Understand the Serial Hash Table Implementation

The initial base implementation is heavily commented, based on using linked lists previously, you should have an understanding of what the SLIST functions do. First read src/hash-table-common.h, this defines the capacity of the hash table (which does not change, unlike real hash tables), and the hashing function. Next, read src/hash-table-base.h to see the declarations of all the functions in the base (serial) hash table. Finally, read src/hash-table-base.c for the implementation details.

Creating Hash Table v1

Using only pthread_mutex_* you should create a thread-safe version of hash_table_v1_add_entry. All other functions are called serially, mainly for sanity checks. By default, there is a data race finding and adding entries to the list.

For the first version, v1, you should only be concerned with correctness. Create a single mutex, only for v1, and make hash_table_v1_add_entry thread-safe by adding the proper locking calls. You should not create any global variables, and instead add any data you'd like to the structs (hash_table_v1, hash_table_entry and/or list_entry). You need to initialize the mutex in hash_table_v1_create and destroy it in hash_table_v1_destroy.
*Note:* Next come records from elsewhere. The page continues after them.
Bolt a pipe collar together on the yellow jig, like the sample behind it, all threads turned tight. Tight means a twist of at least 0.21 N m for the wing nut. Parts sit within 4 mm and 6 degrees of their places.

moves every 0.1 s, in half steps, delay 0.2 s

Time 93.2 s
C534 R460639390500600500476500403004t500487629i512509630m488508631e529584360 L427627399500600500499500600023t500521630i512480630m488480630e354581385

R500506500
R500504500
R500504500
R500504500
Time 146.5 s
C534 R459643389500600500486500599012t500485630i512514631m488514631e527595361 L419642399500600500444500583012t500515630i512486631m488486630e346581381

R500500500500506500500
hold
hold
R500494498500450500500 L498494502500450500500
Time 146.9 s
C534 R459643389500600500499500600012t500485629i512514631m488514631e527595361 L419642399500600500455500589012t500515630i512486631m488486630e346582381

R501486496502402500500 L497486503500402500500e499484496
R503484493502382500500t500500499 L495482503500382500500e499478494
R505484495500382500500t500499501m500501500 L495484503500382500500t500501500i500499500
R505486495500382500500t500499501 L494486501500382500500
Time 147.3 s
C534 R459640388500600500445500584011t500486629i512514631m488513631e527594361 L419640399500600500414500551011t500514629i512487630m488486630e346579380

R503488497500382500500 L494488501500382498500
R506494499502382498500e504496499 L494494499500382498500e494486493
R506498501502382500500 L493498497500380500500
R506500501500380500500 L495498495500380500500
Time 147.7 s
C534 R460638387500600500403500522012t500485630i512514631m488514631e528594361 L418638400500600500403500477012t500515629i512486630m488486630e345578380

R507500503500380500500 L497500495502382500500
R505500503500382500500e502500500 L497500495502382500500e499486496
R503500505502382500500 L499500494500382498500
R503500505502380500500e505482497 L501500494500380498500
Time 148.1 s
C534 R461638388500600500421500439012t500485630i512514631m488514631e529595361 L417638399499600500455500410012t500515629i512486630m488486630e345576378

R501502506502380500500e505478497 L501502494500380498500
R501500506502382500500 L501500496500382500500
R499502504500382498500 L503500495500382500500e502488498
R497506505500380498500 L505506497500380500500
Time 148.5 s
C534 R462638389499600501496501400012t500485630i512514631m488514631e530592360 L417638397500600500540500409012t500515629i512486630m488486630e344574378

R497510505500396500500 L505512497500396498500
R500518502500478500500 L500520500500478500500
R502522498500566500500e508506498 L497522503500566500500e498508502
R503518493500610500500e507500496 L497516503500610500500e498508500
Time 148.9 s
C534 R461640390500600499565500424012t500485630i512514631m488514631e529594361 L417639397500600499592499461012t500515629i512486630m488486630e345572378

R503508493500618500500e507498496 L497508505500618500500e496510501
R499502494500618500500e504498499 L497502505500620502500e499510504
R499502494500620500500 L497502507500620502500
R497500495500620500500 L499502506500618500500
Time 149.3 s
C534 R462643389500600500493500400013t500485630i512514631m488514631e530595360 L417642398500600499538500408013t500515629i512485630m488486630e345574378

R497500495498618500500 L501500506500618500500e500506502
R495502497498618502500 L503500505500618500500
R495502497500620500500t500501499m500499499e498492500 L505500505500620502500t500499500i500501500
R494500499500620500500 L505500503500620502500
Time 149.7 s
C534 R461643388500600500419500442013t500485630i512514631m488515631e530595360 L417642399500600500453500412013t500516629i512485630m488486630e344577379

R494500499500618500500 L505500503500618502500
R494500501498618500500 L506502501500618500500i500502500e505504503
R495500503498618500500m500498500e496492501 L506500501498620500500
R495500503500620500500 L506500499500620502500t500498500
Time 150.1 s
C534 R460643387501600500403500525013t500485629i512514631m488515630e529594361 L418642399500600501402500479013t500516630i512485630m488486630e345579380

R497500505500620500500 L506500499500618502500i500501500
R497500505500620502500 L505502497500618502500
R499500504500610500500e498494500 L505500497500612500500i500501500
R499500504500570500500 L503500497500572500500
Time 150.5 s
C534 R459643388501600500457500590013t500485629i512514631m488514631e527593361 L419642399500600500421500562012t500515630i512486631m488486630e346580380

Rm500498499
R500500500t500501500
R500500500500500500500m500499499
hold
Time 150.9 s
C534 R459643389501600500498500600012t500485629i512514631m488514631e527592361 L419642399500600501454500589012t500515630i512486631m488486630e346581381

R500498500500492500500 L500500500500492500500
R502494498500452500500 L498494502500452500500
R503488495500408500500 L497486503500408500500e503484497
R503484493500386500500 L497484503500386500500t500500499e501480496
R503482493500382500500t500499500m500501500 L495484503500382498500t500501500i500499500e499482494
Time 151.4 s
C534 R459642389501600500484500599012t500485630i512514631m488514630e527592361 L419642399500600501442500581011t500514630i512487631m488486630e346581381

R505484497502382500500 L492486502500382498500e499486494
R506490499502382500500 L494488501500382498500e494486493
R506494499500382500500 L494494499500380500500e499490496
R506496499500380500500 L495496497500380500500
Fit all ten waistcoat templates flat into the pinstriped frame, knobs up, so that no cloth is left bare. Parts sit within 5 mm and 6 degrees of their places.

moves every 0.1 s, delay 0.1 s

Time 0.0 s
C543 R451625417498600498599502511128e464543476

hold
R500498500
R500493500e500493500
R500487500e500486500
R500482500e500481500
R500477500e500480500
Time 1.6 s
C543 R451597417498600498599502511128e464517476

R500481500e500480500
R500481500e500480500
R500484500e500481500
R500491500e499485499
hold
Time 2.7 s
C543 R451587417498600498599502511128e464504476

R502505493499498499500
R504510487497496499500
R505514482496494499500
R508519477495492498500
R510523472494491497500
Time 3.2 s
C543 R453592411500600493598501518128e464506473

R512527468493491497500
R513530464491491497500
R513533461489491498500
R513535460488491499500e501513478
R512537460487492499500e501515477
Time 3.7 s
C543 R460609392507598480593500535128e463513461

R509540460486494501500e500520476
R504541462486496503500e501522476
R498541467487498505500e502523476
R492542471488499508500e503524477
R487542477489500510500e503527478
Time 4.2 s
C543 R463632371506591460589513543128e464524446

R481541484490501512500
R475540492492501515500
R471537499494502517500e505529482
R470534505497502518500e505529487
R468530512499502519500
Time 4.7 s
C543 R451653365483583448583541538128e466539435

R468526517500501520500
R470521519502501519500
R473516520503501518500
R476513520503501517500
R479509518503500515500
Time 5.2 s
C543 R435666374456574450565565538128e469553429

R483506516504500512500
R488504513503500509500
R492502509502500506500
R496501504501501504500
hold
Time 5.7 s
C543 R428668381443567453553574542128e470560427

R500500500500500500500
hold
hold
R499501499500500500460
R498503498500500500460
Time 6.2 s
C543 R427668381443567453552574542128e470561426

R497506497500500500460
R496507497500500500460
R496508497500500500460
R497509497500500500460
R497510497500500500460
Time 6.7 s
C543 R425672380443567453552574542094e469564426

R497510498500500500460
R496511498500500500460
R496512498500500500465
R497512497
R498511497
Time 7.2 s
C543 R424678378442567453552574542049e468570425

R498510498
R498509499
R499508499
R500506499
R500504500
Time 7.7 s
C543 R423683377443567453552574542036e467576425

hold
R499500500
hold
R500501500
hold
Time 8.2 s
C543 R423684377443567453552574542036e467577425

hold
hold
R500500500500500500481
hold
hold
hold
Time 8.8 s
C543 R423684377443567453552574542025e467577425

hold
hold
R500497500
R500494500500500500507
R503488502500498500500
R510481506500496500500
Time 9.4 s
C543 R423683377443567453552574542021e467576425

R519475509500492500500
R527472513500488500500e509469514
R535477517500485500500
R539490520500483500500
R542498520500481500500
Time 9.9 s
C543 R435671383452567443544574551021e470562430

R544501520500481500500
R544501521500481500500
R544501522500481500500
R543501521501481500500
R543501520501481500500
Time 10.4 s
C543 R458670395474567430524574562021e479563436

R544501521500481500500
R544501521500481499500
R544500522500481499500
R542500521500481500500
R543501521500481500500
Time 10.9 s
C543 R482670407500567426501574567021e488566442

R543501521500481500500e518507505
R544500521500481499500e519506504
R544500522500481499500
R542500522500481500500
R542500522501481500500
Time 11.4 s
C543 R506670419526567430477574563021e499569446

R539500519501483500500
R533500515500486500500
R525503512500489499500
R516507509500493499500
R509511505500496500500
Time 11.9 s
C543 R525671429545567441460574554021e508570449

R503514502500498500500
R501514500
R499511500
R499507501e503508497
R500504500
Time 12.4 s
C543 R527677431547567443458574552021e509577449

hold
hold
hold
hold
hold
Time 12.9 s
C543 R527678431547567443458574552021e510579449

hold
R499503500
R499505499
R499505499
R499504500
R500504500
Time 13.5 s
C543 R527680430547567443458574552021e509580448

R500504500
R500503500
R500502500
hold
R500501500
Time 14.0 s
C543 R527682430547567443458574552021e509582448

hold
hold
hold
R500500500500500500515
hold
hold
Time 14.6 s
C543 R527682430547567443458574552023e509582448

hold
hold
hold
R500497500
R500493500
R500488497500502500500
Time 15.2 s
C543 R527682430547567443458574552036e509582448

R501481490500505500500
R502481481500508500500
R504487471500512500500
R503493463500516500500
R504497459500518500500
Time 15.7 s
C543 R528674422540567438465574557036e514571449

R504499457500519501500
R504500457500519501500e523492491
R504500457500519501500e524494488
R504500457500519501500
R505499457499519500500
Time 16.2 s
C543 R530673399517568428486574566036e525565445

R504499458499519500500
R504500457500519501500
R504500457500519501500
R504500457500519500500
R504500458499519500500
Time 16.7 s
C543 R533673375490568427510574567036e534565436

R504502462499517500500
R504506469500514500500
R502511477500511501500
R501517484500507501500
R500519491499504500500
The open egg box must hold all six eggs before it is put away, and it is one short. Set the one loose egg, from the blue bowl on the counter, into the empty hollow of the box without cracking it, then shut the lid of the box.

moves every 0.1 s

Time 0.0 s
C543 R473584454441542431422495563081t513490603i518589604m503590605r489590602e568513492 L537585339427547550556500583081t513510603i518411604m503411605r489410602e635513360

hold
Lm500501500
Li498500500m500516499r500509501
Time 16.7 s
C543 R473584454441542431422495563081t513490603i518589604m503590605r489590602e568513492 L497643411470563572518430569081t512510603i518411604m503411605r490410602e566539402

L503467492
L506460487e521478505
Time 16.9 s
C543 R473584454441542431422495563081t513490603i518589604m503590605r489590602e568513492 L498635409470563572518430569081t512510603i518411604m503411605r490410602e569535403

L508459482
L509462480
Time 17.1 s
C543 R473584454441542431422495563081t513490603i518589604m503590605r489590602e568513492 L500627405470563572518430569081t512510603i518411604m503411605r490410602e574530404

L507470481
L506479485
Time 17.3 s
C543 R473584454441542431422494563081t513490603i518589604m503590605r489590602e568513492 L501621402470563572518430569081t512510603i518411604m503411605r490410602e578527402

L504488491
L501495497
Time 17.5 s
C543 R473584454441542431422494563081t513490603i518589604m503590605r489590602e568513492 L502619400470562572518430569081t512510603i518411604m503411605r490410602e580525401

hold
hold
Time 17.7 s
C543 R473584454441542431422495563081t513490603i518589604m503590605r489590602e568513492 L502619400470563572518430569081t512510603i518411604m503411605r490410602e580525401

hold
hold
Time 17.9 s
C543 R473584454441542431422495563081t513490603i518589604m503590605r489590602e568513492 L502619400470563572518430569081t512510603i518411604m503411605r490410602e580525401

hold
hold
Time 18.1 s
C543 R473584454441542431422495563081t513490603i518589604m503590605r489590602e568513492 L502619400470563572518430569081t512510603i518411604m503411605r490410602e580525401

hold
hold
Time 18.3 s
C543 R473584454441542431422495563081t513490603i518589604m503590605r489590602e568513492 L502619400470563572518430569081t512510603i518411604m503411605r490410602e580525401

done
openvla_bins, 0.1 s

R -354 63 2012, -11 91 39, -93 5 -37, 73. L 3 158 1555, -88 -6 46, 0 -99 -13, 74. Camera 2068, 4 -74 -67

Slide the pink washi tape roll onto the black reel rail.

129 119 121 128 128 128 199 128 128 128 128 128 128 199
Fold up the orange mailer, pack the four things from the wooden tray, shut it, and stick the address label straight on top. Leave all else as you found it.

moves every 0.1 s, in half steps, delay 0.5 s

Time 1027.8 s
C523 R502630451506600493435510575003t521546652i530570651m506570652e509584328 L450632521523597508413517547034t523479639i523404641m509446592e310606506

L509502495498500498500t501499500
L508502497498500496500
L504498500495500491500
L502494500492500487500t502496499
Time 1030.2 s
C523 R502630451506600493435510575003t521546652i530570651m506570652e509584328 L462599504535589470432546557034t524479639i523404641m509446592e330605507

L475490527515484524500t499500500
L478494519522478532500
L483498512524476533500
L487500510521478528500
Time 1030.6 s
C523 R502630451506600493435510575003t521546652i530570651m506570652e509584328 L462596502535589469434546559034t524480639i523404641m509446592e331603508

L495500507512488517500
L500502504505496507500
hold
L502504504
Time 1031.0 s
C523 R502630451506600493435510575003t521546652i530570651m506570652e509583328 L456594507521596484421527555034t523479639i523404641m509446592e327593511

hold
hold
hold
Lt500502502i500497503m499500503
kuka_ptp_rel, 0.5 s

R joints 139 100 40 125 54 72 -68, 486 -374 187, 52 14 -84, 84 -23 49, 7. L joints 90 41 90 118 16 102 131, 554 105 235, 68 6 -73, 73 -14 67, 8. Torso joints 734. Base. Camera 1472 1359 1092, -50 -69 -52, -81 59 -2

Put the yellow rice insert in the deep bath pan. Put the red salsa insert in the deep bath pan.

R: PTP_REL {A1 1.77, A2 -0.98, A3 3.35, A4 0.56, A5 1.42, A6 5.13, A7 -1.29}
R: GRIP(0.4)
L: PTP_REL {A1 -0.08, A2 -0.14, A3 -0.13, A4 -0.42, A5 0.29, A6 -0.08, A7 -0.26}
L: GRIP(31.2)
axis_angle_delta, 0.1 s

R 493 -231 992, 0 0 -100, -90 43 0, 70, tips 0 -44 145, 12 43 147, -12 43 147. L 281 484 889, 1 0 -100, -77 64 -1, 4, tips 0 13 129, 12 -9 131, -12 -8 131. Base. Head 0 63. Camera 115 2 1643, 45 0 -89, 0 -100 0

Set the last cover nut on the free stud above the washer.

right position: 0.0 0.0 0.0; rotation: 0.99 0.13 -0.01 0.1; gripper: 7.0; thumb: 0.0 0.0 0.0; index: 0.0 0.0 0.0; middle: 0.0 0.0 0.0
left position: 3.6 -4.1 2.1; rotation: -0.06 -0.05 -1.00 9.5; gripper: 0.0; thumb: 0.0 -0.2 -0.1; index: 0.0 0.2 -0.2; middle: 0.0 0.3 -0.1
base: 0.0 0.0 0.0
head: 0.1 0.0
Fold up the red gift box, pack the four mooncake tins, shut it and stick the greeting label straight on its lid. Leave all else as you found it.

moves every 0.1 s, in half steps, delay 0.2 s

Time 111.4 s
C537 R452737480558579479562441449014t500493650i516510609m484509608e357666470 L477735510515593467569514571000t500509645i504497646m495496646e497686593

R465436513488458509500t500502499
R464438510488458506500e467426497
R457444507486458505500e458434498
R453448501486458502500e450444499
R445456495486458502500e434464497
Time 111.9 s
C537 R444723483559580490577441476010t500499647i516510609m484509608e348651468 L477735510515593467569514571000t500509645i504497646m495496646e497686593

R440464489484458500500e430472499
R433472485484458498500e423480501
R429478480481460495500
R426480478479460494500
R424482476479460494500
Your code changes should not modify contains or get_value. Any other code modifications are okay. However, you should not change any functionality of the hash tables. Only modify code in hash-table-v1.c for this version of the hash table.

Creating Hash Table v2

For the second version, v2, you should be concerned with correctness and performance. You can now create as many mutexes as you like in hash-table-v2.c. Make hash_table_v2_add_entry thread-safe by adding the proper locking calls. You should not create any global variables, and instead add any data you'd like to the structs (hash_table_v2, hash_table_entry and/or list_entry). You need to initialize the mutex in hash_table_v2_create and destroy it in hash_table_v2_destroy.

Additional APIs

Similar to the suggestion in Lab 4, the base implementation uses a linked list, but instead of TAILQ, it uses SLIST. You should note that the SLIST_ functions modify the pointers field of struct list_entry. For your implementation you should only use pthread_mutex_t, and the associated init/lock/unlock/destroy functions. You will have to add the proper #include yourself.

Building

First, make sure you're in the pht directory if you're not already. After, run the following commands:

meson setup build
meson compile -C build

Whenever you make changes, you can run the compile command again. You should only need to run setup once.

Starting

After you build you'll have a build/pht-tester executable. The executable takes two command link arguments: -t changes the number of threads to use (default 4), and -s changes the number of hash table entries to add per thread (default 25,000). For example, you can run: build/pht-tester -t 8 -s 50000.

Tester

The tester code generates consistent entries in serial such that every run with the same -t and -s flags will receive the same data. All hash tables have room for 4096 entries, so for any sufficiently large number of additions, there will be collisions. The tester code runs the base hash table in serial for timing comparisons, and the other two versions with the specified number of threads. For each version it reports the number of µs per implementation. It then runs a sanity check, in serial, that each hash table contains all the elements it put in. By default, your hash tables should run -t times faster (assuming you have that number of cores). However, you should have missing entries (we made it fail faster!). Correct implementations should at least have no entries missing in the hash table. However, just because you have no entries missing, you still may have issues with your implementation (concurrent programming is significantly harder).

Example Output

You should be able to run build/pht-tester -t 8 -s 50000 and get the following output:

Generation: 130,340 usec
Hash table base: 1,581,974 usec
  - 0 missing
Hash table v1: 359,149 usec
  - 28 missing
Hash table v2: 396,051 usec
  - 24 missing

Errors

You will need to check for errors for any pthread_mutex_* functions you use. You may simply exit with the proper error code. You are expected to destroy any locks you create. The given code passes valgrind with no memory leaks, you should not create any.

Tips

Since this is a lab about concurrency and parallelism, you may want to significantly increase the number of cores given to your virtual machine, or run your code on a Linux machine with more cores.

Grading

There is no grade.py for this lab, because it's performance sensitive. We run your program on a multi-core machine, and as long as your performance is reasonable (v1 is likely slower than the base, and v2 is likely much faster). Please see CompEng.gg. This part of the lab is worth 50 marks.

Common Issues

My Performance Isn't What Expected

You likely have a data race. You can look at the online tool, or run ThreadSanitizer yourself with the following commands:

meson setup -Db_sanitize=thread --wipe build
meson compile -C build

Then run the tester. If you want to disable ThreadSanitizer, use:

meson setup -Db_sanitize=none --wipe build
meson compile -C build

Note, you should be able to explain WHY you have a data race, and what incorrect behaviour may happen. The sanity check given to you is only one of the possible unexpected outcomes that may happen.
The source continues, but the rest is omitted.